The design of temporal databases using conventional DBMSs is becoming more and more prominent. Even though technical features to support temporal data already exist in many products, it is my experience that they are not frequently used in mission-critical applications. Typically, time is handled directly in the design in one of several ways: by qualifying existing tables with time or by setting up separate tables to collect history. Qualifying existing tables means not just adding time but making time part of the natural key (whether you use a surrogate key physically is another matter). Setting up separate tables for time can be done in both OLTP and in data warehousing. Developers then handle temporal operations through SQL or a BI query tool. A true temporal DBMS has time as an inherent part of the architecture of the product and supports a fully temporal version of SQL. See the writings of Richard T. Snodgrass and Chris Date for more details on these. Snodgrass has been writing on this subject for years. Fasten your seat belt before you read them (especially Date) because it is not bedtime reading.

Given that most data warehouses, data marts and other BI applications are temporal in nature, one would have predicted a much greater use of advanced DBMS capabilities today. There are several reasons that temporal DBMS extensions haven't been used more widely.
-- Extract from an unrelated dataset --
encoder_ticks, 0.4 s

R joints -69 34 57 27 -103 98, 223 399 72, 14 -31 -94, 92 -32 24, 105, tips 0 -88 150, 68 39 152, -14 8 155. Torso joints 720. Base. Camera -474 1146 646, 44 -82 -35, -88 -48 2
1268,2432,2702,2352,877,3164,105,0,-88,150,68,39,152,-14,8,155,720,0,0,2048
One is that it is not always a safe bet to be on the leading edge of such technologies due to the risk involved. Second, we have established practices for handling time/audit in existing OLTP applications and for dimensioning time in data warehouses. In addition, both RDBMS and multidimensional DBMSs (MDDBMS) can handle data warehouse history needs very well. In these, time becomes one of the dominant dimensions, even in the form of one or more calendars. Facts are inherently historical. As new facts happen, including changes to existing facts, new fact rows are entered. The time dimension, and time varying dimensions, works well for regularly scheduled data loads in which the data warehouse is refreshed daily, weekly or even monthly. It can even be used to support rolling summaries in the warehouse. Recently, there is a trend toward near real-time warehousing and to operational data stores. In these, feeds occur at very short intervals or even nearly synchronous with operational transactions and are often done through message brokers rather than standard ETL. In these situations, there might be a need to keep some amount of history where updates are volatile and unpredictable, which cannot readily be represented using a dimension table. This will be the specific domain of temporal databases, when they fully arrive.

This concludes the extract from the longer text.